Open Letter from the Central Park Conservancy, July 2010

Let’s try to keep the park beautiful. That means you too, fatties.

Dear Friends of Central Park,

It has come to our attention that many of our clearly posted and easy to understand rules have been ignored. Let us remind you that using the Park is a privilege and not a right, and that this only works if we all do our part to make this place as lovely as possible. Here are some specific complaints and what you can do to help:

  1. NO GRILLING! Please do not bring your own grills and make your own food. Most backyard barbecue food is unhealthy and smells gross. Plus, smoke gets everywhere. If you need a hot dog, why not buy a delicious one that’s been sitting in water since Clinton’s first election (Bill, not Hill) from one of our many vendors? Only $8.50!
  2. Alcoholic beverages are not allowed, unless you meet one of the following criteria: A) You are a group of attractive blond women drinking expensive wine and pretending to be on Sex and the City. b) You are a group of attractive douchebag bankers drinking cheap beer out of RED SOLO CUPS ONLY. Other colors not permitted. Please feel free to leave these as trash everywhere. C) You are a hobo drinking a 40 of cheap hooch. Please be advised you may need to show your Hobo ID and confirm maximum hooch quality.
  3. All women wearing bikinis while sunbathing must meet Mayor Bloomberg’s new Attractiveness System Standard (ASS) guidelines. Any woman falling below a 6 will be issued a citation. We don’t want this to look like a Park in Milwaukee, people.
  4. There are no equivalent guidelines in place for men removing their shirts while running and/or tanning. However, please be advised that the Central Park Committee of Judgmental Gay Men will be patrolling path and field areas. They are licensed to insult and/or mock anyone showing any of (but not limited to): beer bellies, love handles, short shorts, furry stomachs and/or backs, flabby arms, etc.
  5. All crying, whining, or hyperactive children will be scolded by our team of bitter old people. We are not responsible for any long-term psychological damage that results.

With your help and by following a few simple rules, you can help keep Central Park the jewel of Manhattan. A trim, fit, well-behaved jewel.


Dr.
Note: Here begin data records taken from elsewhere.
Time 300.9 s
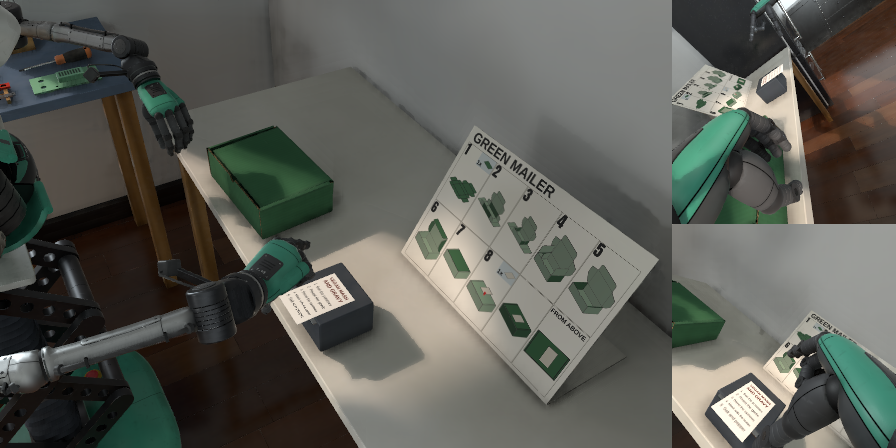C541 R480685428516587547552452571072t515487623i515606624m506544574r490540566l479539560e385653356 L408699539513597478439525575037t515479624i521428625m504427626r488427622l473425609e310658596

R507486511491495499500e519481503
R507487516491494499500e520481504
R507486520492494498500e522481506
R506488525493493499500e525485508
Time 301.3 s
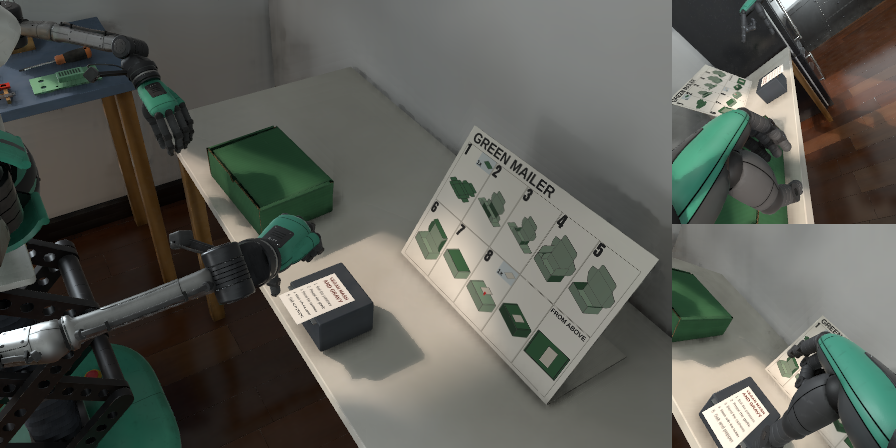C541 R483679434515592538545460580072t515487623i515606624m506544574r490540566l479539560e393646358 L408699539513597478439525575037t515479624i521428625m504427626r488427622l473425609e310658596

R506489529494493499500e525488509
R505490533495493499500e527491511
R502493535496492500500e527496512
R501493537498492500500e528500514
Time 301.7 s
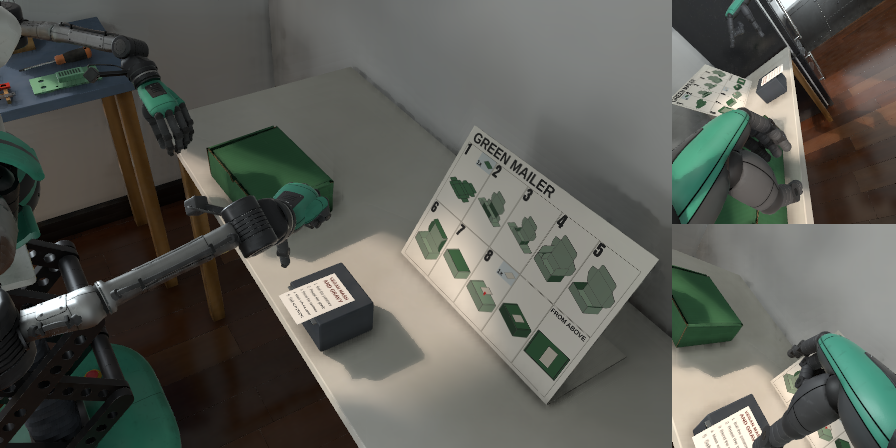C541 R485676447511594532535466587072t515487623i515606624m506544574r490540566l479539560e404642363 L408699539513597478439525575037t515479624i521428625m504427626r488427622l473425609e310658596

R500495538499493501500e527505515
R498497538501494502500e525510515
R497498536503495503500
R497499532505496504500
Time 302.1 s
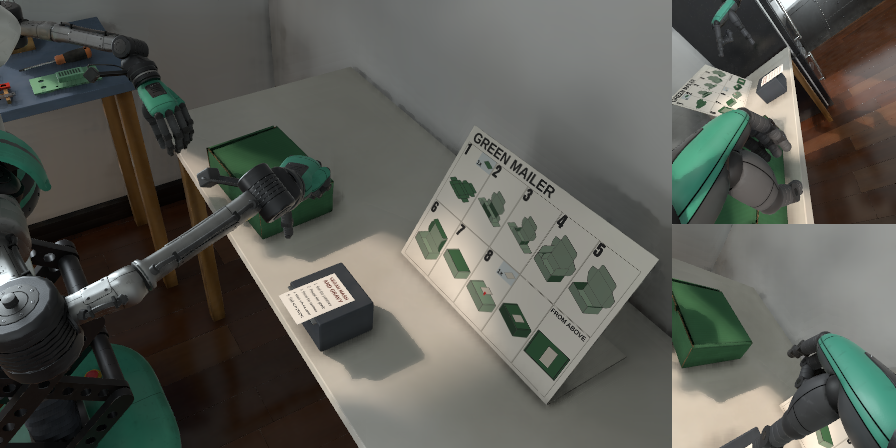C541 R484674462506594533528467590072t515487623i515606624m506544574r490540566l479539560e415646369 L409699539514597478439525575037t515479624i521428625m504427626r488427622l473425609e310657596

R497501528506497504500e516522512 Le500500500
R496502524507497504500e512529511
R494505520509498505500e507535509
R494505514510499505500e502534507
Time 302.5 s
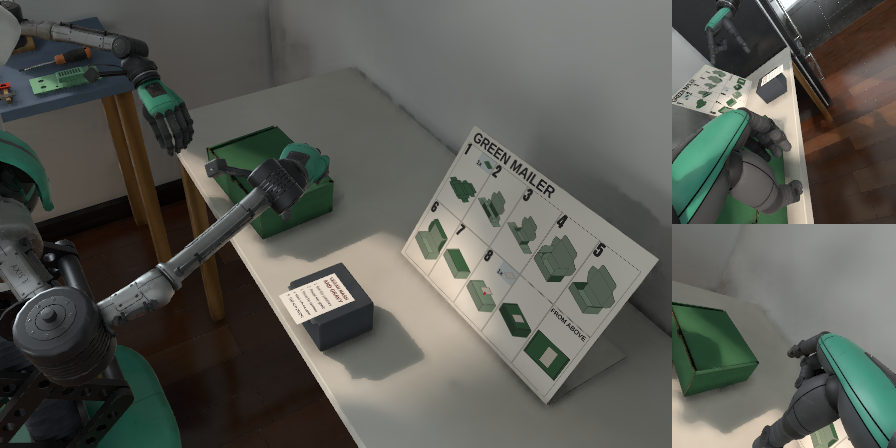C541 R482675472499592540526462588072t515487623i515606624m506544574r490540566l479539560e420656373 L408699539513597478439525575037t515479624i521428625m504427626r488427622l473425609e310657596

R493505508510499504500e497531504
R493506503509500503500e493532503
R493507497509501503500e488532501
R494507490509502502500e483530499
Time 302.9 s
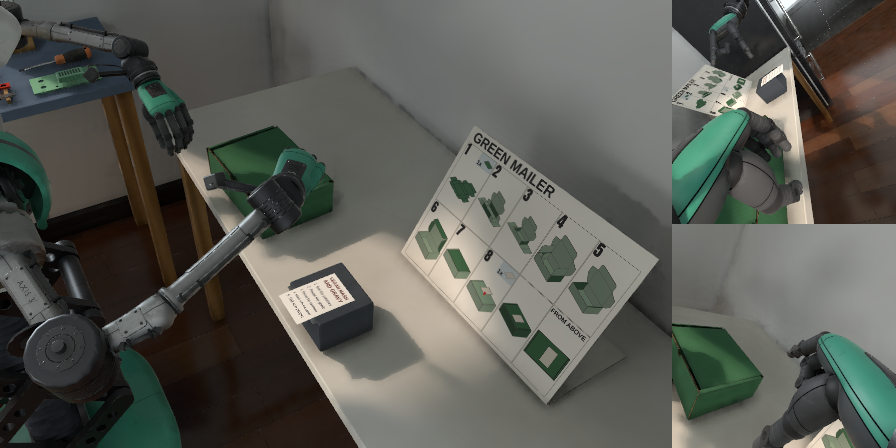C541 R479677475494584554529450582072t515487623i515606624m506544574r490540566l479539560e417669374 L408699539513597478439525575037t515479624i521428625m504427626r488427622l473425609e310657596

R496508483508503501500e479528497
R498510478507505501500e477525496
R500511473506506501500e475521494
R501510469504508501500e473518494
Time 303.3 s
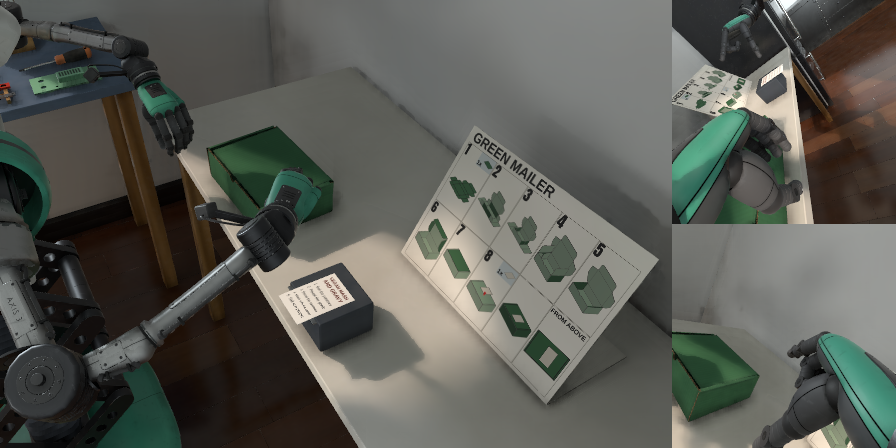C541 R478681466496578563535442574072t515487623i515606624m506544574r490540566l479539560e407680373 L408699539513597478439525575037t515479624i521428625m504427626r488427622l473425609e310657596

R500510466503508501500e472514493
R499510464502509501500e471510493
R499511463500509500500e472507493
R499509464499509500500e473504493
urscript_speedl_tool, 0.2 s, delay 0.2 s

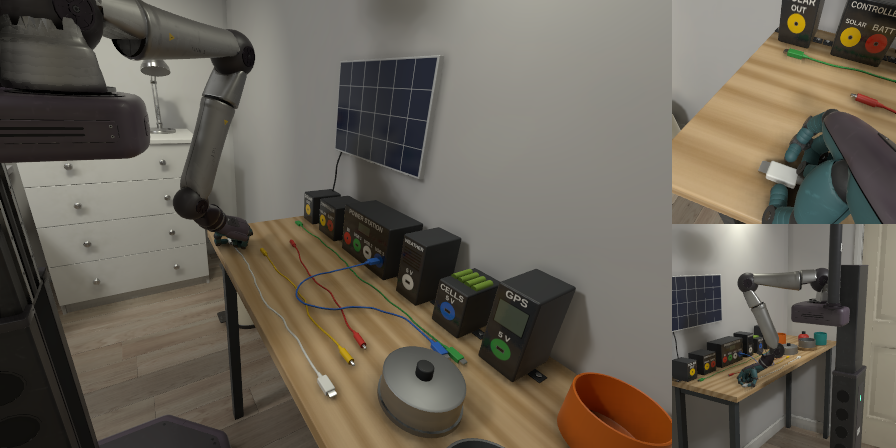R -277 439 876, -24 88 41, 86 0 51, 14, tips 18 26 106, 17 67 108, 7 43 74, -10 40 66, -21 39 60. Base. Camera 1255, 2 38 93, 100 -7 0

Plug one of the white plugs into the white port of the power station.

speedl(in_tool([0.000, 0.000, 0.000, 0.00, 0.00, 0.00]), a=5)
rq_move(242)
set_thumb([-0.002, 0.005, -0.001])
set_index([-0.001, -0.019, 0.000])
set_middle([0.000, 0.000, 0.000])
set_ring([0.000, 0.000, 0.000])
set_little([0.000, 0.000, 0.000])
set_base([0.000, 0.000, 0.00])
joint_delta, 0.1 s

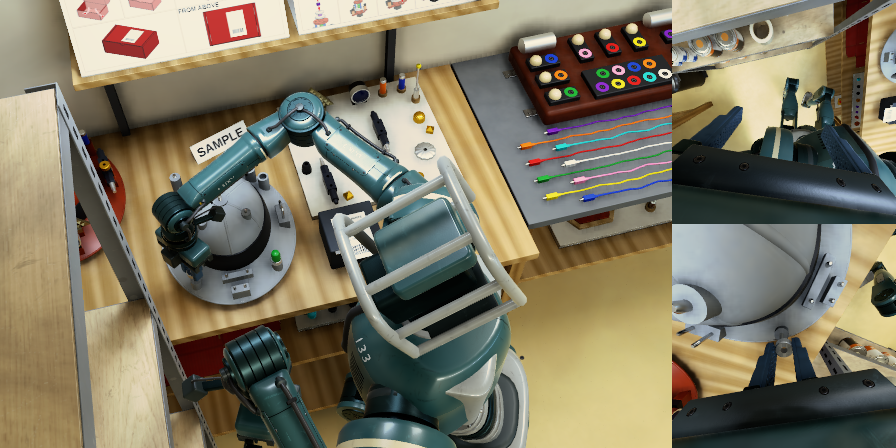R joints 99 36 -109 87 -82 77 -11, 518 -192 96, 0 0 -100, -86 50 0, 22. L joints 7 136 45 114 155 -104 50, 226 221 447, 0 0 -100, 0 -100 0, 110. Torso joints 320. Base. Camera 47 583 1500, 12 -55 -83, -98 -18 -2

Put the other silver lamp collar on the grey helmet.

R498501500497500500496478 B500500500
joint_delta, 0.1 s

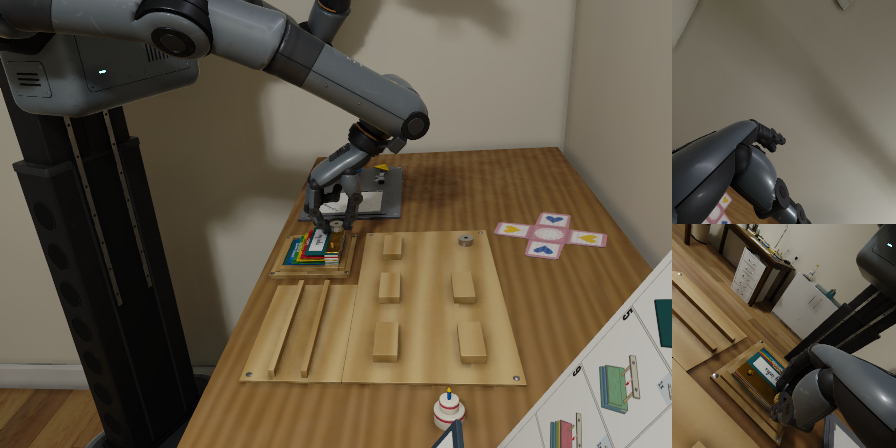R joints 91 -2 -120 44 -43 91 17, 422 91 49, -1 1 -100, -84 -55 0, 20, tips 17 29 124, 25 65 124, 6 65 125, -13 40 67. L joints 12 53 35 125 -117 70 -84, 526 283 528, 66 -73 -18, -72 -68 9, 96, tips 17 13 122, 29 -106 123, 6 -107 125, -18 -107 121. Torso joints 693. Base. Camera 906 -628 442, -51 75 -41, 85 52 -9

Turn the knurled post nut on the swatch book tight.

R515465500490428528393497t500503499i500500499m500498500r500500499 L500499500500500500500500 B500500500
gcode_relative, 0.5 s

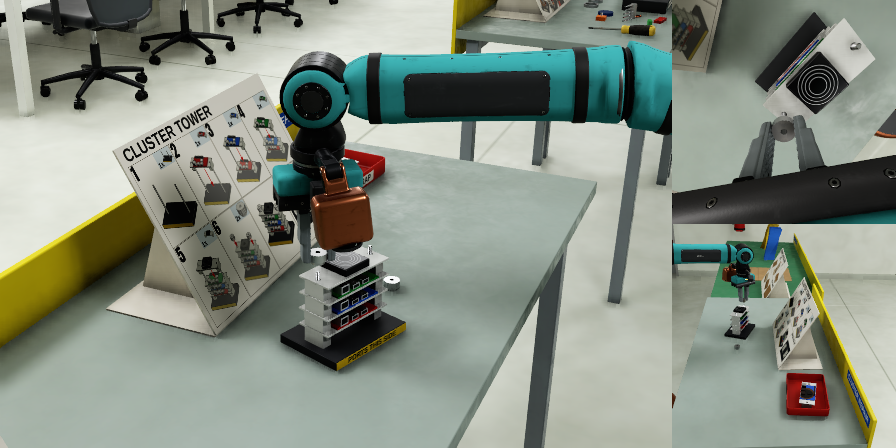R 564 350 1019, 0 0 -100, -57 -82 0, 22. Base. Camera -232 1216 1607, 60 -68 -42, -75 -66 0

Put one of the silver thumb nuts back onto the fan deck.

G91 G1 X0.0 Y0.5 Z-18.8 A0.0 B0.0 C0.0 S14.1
Angela Van Wijk-Houston



Summer has always been a time to get outside, shed some clothing, and enjoy the best of nature. However, with what Dr. Andy Durphey of the University of Fitness calls “The Uglification of America,” many metro areas have been trying to crack down on the size and ugliness of their park goers. While not banning them outright, many parks have tried to limit the “unattractiveness quotient” of their visitors by resorting to draconian measures, often called “Anti-Fatty” regulations, despite also covering faces, minimum breast size (Los Angeles), and minimum blondeness requirements (Phoenix). For a brief period in 2008, the entire metropolitan area of Miami was closed to anyone not rated a “9” or higher by the Mayor’s Council on hotness, limiting the beaches to women with “that hot Latina thing happening” and “gay men who look like club bartenders, male strippers and/or Taylor Kitsch” (Miami City Council Res. 991B, sec. iii-c).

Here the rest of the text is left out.